This was the one I was really looking forward to. Wayan collected me early in the morning from the hotel, and we set out east out of Mataram.


First stop was in the peaceful suburb of Suranadi about an hour into our road trip, where we stopped at Pura Suranadi, a Hindu Temple. As it was still early in the morning, there was no-one there, except for the caretaker to make sarongs available to Wayan and I.

Back into the car we continued East, slicing the island horizontally in half, as we did, the view out of the passenger window was of Mount Rinjani. Today’s trip was going to afford us every angle of the live volcano, as we toured it anti-clockwise.

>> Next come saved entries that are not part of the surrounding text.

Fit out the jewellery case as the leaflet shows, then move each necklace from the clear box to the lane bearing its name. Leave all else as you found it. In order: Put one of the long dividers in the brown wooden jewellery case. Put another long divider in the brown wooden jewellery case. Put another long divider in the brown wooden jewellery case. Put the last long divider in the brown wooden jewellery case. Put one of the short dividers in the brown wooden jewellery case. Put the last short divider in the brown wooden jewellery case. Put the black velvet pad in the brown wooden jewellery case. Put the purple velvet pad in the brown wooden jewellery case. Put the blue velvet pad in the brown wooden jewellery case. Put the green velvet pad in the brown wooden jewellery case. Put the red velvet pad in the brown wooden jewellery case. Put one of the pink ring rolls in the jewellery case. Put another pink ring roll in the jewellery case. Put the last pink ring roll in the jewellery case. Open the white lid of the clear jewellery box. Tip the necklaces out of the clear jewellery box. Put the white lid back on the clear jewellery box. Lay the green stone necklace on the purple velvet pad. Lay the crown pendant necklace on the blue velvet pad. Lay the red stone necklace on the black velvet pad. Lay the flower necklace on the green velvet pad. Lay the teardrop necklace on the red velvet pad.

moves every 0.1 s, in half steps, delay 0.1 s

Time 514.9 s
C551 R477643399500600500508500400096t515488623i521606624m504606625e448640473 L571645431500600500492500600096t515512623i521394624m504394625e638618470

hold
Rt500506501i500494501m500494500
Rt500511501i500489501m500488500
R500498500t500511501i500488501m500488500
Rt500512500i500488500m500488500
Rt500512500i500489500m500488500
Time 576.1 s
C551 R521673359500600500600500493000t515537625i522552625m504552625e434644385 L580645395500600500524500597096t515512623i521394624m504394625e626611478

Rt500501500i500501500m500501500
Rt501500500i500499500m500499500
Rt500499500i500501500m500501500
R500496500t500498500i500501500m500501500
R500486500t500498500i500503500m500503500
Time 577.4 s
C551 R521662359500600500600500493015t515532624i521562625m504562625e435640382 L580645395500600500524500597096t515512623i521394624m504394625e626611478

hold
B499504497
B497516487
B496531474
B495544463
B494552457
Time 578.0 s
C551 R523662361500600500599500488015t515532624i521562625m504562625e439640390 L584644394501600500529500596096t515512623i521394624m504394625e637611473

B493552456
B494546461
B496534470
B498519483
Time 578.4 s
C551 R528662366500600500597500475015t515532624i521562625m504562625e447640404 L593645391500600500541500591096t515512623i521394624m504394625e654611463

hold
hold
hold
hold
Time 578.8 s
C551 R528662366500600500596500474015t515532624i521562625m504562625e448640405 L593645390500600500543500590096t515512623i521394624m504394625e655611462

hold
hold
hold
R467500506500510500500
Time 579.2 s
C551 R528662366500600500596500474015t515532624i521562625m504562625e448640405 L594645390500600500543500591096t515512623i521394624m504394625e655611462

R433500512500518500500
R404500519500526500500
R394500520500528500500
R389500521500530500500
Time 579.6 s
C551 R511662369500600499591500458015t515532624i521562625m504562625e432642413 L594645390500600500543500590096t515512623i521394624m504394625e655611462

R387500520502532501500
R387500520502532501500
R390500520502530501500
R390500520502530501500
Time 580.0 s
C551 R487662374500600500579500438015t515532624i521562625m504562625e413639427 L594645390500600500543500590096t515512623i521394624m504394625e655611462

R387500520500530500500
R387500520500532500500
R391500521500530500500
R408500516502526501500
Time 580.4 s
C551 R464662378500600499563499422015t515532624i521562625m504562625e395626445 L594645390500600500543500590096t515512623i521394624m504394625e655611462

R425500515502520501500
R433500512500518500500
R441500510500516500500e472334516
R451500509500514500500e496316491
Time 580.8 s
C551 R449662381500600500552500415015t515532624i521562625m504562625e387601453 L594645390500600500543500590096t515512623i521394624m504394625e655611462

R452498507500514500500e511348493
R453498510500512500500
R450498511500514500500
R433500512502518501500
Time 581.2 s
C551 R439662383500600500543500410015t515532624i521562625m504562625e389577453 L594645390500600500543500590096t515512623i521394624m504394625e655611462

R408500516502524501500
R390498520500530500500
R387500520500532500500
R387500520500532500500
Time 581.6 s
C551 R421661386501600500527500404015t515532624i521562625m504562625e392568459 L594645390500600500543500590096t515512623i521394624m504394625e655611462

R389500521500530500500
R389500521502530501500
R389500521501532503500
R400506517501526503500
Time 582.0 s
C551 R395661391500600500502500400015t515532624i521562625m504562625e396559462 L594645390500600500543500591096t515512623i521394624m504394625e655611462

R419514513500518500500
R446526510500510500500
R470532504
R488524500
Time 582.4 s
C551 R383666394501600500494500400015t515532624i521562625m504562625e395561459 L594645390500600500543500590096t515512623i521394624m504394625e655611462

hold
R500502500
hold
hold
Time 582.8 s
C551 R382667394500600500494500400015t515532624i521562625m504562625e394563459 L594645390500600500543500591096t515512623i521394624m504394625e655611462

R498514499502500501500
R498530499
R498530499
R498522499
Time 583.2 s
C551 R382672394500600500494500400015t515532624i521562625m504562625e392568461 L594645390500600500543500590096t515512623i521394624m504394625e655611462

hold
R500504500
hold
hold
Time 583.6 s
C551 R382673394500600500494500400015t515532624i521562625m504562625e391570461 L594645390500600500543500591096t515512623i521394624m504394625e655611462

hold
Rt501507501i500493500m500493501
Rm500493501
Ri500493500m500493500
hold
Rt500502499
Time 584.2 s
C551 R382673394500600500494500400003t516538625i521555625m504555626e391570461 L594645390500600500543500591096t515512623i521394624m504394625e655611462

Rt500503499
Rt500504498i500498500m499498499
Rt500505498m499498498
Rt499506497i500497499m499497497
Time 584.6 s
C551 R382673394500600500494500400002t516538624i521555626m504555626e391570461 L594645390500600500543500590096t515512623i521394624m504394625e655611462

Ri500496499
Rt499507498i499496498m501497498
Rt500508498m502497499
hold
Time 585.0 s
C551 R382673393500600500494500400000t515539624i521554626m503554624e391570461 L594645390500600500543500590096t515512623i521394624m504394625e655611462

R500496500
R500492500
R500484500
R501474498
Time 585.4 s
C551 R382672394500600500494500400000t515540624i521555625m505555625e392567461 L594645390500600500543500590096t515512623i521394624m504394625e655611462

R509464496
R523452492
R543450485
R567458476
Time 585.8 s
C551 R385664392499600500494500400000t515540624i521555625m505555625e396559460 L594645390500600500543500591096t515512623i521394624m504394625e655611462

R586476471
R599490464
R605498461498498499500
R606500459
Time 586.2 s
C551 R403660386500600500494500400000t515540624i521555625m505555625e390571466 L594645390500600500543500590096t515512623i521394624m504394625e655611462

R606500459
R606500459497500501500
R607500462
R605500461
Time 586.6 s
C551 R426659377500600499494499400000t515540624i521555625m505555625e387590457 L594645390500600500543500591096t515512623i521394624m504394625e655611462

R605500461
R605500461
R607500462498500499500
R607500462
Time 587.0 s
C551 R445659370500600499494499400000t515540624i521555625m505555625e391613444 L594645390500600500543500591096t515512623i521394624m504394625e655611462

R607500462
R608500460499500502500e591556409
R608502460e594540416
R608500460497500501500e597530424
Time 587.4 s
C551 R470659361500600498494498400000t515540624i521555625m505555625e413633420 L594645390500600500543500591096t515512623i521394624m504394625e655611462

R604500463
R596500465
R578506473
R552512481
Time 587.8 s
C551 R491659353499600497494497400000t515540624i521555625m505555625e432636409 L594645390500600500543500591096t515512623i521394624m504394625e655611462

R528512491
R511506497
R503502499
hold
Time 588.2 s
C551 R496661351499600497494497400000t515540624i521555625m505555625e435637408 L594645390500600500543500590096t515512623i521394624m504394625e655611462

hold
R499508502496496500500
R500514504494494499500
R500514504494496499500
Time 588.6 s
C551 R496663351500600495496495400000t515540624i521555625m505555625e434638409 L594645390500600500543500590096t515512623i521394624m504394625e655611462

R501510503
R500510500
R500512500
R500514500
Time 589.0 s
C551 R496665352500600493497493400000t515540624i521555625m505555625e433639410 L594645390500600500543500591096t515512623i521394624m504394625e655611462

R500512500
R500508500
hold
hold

As is mandatory when visiting an Indonesian island, we stopped at a rice terrace. I’ve seen a fair few in my time. This terrace wasn’t commercialised, in fact it was accessible down a slightly muddy clay track, with a small hut at the centre of it. Of course we had to leave prematurely because of a down pour.

As we progressed towards the north east corner of the island we stopped at the highest point on the road that we could. Taman Wisata Pusuk Sembalun was the name of the stop. The road were steep but certainly not record breaking inclines. Nevertheless, Wayan decided it would be best to turn off the air conditioning in the car so that the car had more power to climb the hills. He wasn’t a fan of the lower gears.


Even though the start of the day was hot weather and blue skies, by the time we’d started climbing the side of the mountain, it was cold, raining and cloudy. Our view of the valley below was obscured by fast moving clouds, giving us only short moments to see the town of Sembalun, our next stop.

We drove down the hill, and the effects of the heavy rain were much clearer on the far side of the hill.

At the bottom of the valley was Sembalum. Wayan steered the car directly towards Bukit Selong. Bukit Selong is on the bucket list for anyone with a camera in this area. An elevated position over swathes of rice fields, bordered by Pergasingan Hill, but really, a mountain range.

I took another panorama that was so wide the website wouldn’t accept it as a photo! The rain started shortly after climbing the muddy hill and taking some photos. Wayan suggested we take a quicker muddier route back to the car. I guess it was alright. As the rain started pouring I took some photos in the village on the way back to the car.

Second to last stop is the other mandatory visit when visiting tropical indonesian islands…waterfalls. Tiu Kelep and Sendang Gile Waterfalls were scheduled after lunch. Both are accessible from a booth on the main road. Entry is IDR10k. Most reviews on Google, will say that local guide will be quite insistent on selling their services for a couple hundred rupiahs, but they’re not necessary. I got a guide and there are still benefits, they know the paths, they keep everybody else away, and they do have some things to say. So the two waterfalls are accessible via a mix of concrete and steel steps and muddy and paved paths. The smaller waterfall is accessible basically all the time, the larger waterfall, involves crossing a fairly wide river, which on this occasion may have been a little too risky to cross because of the moving debris and the uncertainty of the depth of the water.

I had to see the torrent of water for myself before turning back. I got a couple of photos of the smaller waterfall.

We were due to see the sunset at Malimbu Hill, but we were delayed due to a collapsed bridge, but no regrets!